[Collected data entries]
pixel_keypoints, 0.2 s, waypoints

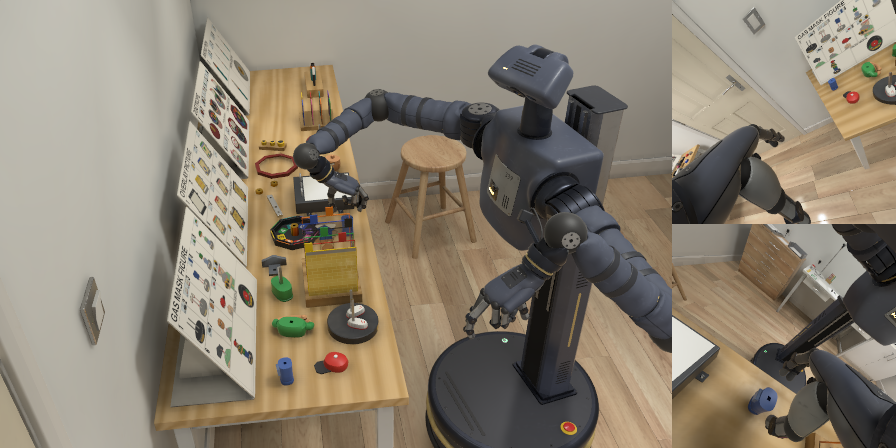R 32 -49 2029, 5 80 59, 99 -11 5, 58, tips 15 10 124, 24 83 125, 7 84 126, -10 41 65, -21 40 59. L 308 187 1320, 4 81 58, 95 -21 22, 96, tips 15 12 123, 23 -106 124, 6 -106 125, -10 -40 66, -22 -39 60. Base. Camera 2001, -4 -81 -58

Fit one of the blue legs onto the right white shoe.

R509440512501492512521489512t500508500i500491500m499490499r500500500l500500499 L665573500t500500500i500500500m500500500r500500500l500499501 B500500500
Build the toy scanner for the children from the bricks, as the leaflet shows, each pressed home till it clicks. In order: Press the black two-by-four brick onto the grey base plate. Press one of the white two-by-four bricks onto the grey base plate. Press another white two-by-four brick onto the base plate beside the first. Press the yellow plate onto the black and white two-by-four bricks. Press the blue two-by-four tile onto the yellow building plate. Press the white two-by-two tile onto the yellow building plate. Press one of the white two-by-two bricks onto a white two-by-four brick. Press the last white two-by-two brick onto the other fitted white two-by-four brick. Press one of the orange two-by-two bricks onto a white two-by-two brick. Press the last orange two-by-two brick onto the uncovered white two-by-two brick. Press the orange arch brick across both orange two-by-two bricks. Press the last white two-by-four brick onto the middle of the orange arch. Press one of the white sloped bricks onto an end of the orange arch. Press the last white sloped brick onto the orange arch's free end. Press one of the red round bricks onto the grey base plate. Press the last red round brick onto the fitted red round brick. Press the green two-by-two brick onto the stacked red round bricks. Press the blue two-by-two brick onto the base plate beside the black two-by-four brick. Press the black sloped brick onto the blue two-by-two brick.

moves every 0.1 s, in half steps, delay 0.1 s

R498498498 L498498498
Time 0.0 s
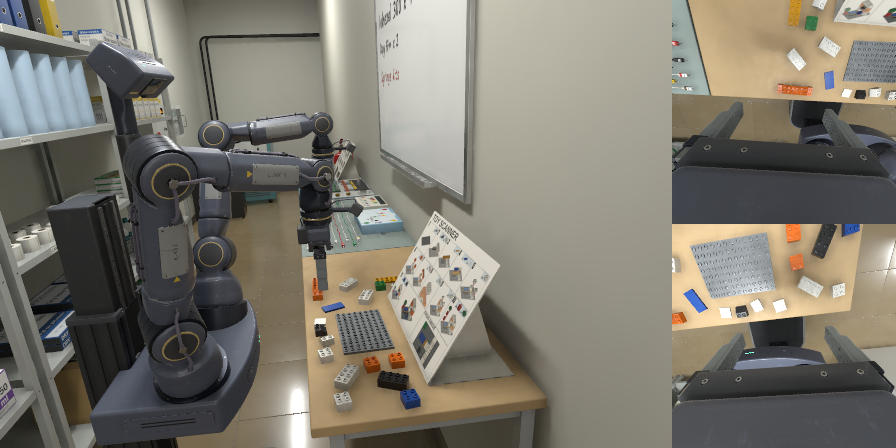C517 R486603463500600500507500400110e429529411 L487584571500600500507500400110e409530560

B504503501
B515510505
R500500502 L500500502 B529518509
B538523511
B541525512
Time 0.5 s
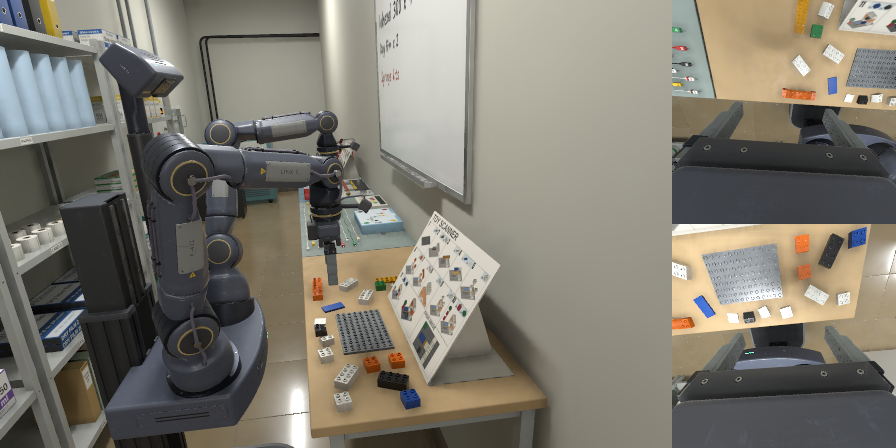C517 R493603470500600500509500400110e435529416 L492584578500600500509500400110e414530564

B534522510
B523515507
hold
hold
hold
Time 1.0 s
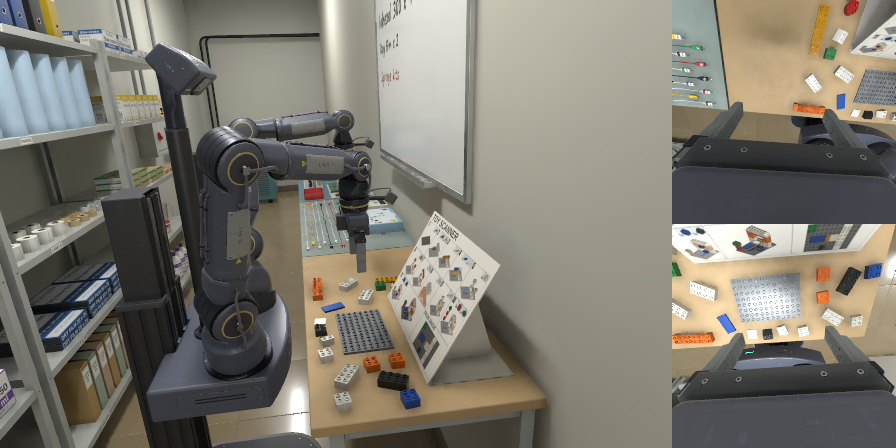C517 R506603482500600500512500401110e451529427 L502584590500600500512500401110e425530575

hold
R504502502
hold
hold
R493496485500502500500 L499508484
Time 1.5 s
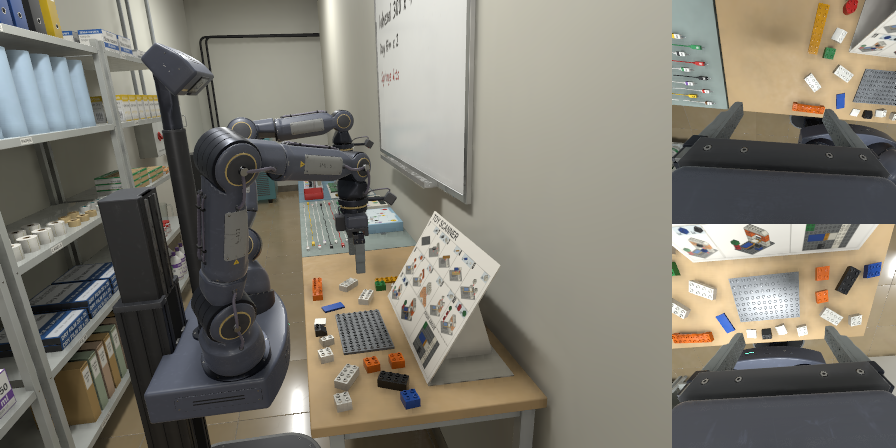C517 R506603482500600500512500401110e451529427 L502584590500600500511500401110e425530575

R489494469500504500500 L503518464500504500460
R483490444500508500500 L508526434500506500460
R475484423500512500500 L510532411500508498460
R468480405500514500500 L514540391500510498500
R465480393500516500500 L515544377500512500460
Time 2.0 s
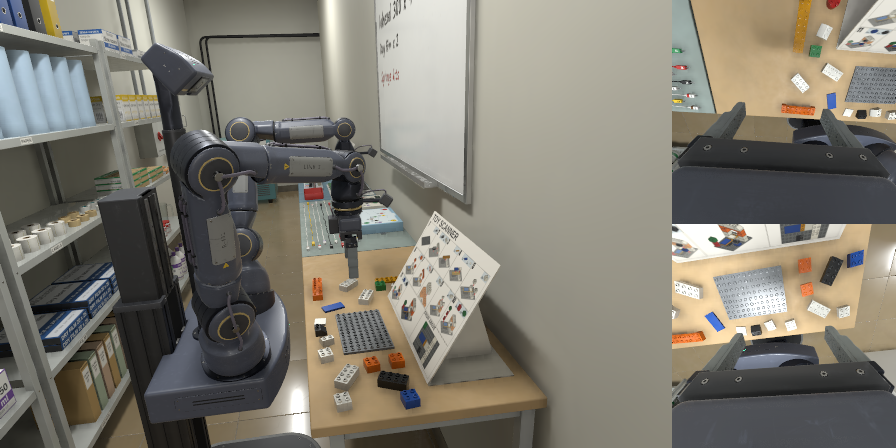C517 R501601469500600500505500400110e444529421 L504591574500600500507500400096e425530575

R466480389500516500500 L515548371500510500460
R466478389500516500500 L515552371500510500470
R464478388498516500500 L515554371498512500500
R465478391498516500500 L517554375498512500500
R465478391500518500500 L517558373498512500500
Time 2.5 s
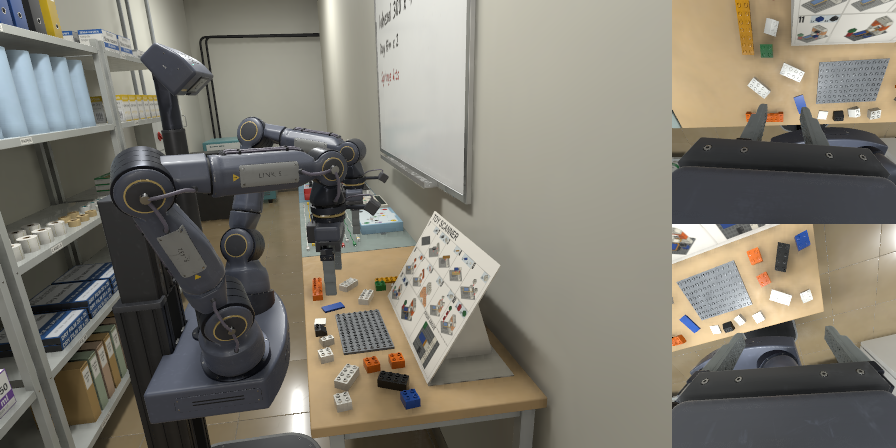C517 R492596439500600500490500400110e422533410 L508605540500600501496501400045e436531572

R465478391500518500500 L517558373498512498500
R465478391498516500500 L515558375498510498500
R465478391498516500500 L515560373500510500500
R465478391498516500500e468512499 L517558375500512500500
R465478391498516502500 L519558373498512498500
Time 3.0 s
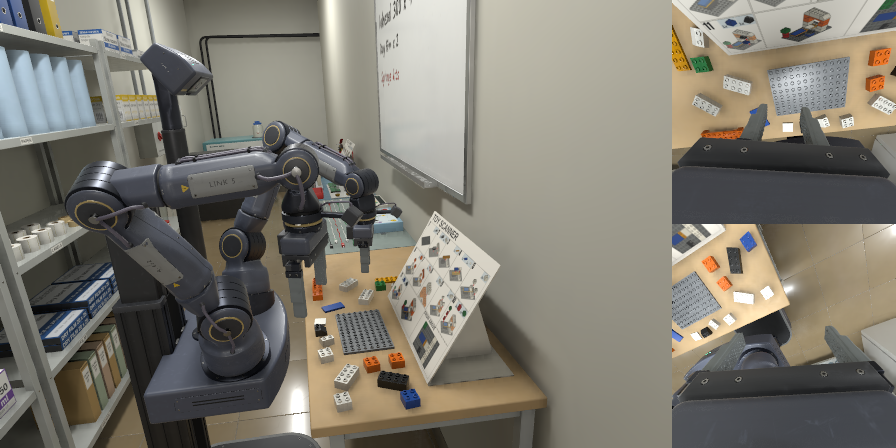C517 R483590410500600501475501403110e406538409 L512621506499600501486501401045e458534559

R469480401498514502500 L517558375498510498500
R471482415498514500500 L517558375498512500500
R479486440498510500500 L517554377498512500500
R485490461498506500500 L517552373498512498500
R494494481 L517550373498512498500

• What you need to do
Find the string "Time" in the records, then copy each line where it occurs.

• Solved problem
Time 0.0 s
Time 0.5 s
Time 1.0 s
Time 1.5 s
Time 2.0 s
Time 2.5 s
Time 3.0 s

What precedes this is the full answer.